しかし同時に、それは過酷な環境の中で自分自身を守るための、無意識の防衛手段でもありました。絶え間なく鳴り響くナースコールの音や、張り詰めた空気の中で心をすり減らさないよう、背中を丸め、自分の内側にある柔らかい部分を隠す。そうやって小さな殻に閉じこもることで、どうにか日々の重圧をやり過ごしていたのです。
だからこそ、胸を張って外側へ向かって大きく開くという行為に対して、身体が本能的な警戒信号を出していたのでしょう。開いてしまえば、そこから何かが崩れ落ちてしまうような気がして、ずっと恐れを抱いたままでした。
肋骨の隙間を満たす、穏やかな空気の流れ
しかし今朝は、なぜか少しだけ違う感覚が訪れました。いつものように後屈の姿勢に入った瞬間、すぐに戻ろうとする自分を引き留め、ほんの数秒だけ長くその場に留まってみようと思い立ったのです。

ゆっくりと息を吸い込みながら、喉元を伸ばし、胸の中心を天井へと引き上げていきます。すると、いつもならやってくるはずの焦燥感や不安感は現れませんでした。代わりに訪れたのは、縮こまっていた肋骨の隙間一つひとつに、新鮮な息が隅々まで満ちていくような不思議な心地よさです。
吸い込んだ空気が気管を通り、肺の奥深くまで届いていく感覚。それはまるで、長い間閉ざされていた部屋の窓をすべて開け放ち、新しい風を迎え入れた時の爽快感に似ていました。
身体の前面が大きく引き伸ばされるにつれて、長く滞っていた何かが静かに流れ出していくのを感じます。鼻先をかすめるかすかな土の匂いや、遠くを走る車の低い音が、開かれた胸の奥へすっと沁み込んでくるようでした。
それは、恐れていた「無防備さ」ではなく、世界に対して柔らかく心を開くような、穏やかな受容の感覚です。もう、無理に背中を丸めて自分を守る必要はありません。今の私には、静かな千葉の部屋があり、緑を育む庭があり、こうして自分のペースで呼吸を整える時間があります。
過去の張り詰めていた自分が、長い時間をかけて少しずつほどけ、ようやく安心できる場所にたどり着いたのだと、身体の内側から教えてもらったような気がしました。
変わっていく輪郭を、ただ静かに受け止める
ずっと苦手なままだと信じ込んでいたものが、ふとした拍子に心地よいものへと姿を変える。その小さな奇跡のような瞬間に立ち会えたことが、今日の私にとって何よりの喜びです。

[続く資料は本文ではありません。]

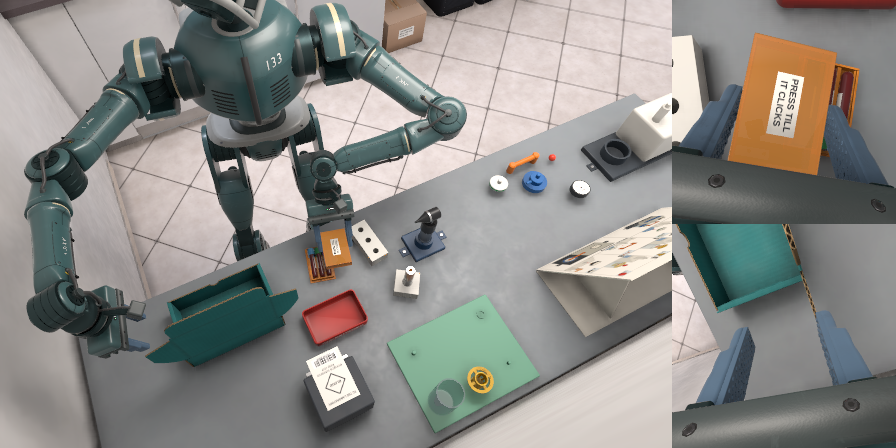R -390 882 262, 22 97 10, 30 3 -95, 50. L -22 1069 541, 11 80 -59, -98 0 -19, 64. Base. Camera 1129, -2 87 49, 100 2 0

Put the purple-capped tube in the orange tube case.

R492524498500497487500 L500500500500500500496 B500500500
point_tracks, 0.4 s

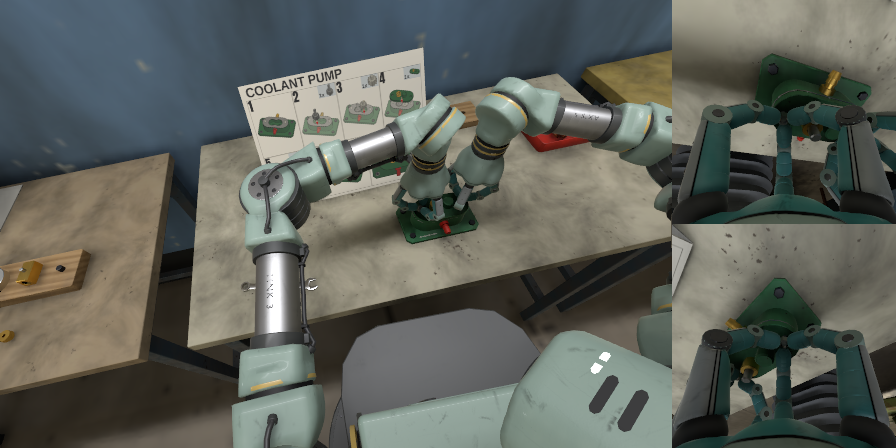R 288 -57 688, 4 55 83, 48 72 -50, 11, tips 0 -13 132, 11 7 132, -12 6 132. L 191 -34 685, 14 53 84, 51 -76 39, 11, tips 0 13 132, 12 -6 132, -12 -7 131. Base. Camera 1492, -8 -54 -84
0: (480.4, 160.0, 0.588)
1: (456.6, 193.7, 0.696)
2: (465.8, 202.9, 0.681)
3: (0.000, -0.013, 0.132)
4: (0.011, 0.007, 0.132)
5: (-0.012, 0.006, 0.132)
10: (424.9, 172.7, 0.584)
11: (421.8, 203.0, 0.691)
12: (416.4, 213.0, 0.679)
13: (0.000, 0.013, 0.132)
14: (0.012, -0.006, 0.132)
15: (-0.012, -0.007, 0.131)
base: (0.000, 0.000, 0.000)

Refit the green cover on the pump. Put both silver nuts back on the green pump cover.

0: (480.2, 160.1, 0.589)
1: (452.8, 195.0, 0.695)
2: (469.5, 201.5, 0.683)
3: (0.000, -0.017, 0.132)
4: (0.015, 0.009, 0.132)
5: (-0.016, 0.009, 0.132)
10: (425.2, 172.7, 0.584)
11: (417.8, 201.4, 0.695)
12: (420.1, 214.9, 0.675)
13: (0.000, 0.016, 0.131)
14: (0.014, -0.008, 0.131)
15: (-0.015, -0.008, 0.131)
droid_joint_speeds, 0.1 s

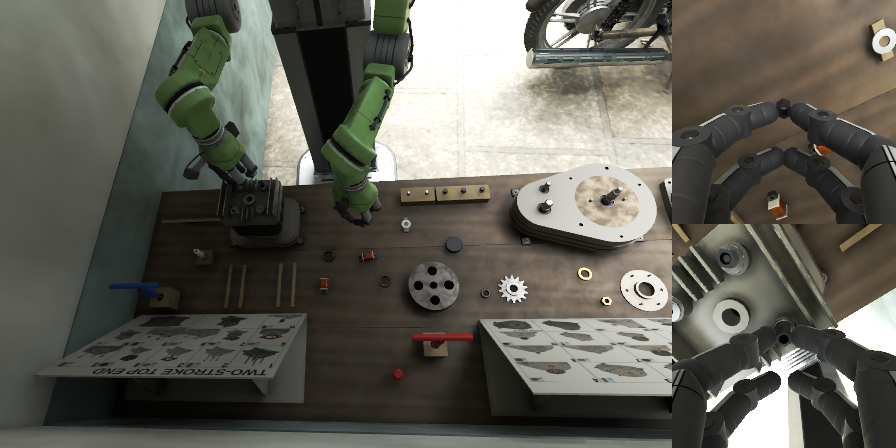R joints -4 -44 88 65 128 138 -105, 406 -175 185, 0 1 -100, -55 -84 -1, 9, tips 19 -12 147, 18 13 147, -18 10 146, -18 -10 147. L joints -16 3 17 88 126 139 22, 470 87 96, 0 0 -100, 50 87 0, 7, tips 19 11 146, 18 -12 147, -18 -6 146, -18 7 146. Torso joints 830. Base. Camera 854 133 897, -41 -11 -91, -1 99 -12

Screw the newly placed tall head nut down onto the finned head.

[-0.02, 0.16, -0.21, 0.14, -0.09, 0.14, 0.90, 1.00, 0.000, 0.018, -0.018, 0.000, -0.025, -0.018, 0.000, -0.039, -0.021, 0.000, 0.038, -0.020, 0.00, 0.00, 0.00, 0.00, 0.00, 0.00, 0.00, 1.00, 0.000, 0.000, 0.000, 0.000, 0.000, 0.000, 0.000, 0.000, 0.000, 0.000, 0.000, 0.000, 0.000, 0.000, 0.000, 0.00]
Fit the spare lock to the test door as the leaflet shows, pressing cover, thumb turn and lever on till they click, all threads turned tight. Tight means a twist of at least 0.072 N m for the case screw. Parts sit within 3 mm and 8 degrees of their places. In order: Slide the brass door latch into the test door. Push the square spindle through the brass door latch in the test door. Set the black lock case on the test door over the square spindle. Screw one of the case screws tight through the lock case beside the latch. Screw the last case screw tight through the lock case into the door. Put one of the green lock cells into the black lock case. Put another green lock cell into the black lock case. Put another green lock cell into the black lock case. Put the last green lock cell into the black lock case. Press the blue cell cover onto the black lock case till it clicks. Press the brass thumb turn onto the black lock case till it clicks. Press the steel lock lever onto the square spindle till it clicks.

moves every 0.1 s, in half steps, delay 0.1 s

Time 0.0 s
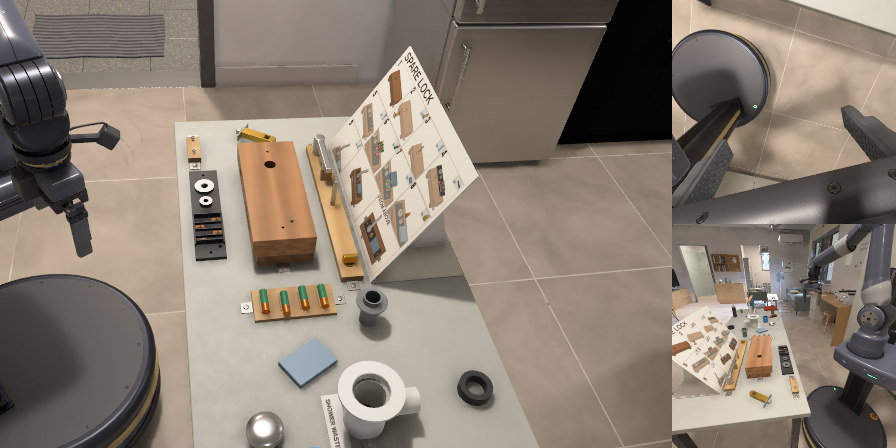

私たちが抱く好き嫌いや苦手意識というものは、決して固定されたものではありません。その時の環境や、心のゆとり、積み重ねてきた経験によって、少しずつ形を変え、更新されていくものなのでしょう。かつては自分を守るために必要だった「閉じる」という選択が、今の私にはもう役割を終えただけなのです。
マットを丁寧に巻き終え、部屋の隅に立てかける頃には、すっかり日が昇り、部屋中が明るい光で満たされていました。いつもと同じはずの景色が、ほんの少しだけ広く、鮮やかに感じられます。
台所へ戻り、今度は自分のために温かい紅茶を淹れる準備を始めました。お湯を注ぐと、小さく丸まっていた茶葉がほどけ、豊かな香りがふわりと立ち上ります。その自然な広がりを眺めていると、無理に変わろうとしなくても、ふさわしい時が来れば心も身体も自然と開いていくのだと、深く納得することができました。
これからもきっと、日々の暮らしの中で、自分の感覚が思いがけない方向へ変化していく瞬間に何度も出会うはずです。そのたびに、無理に理由を探したり、過去の自分に縛られたりすることなく、「今の私はこう感じるのだ」と、ただ静かに受け止めていきたい。
新しく見つけた自分の輪郭をゆっくりと味わいながら、今日という一日が始まるのを、とても穏やかな気持ちで待っています。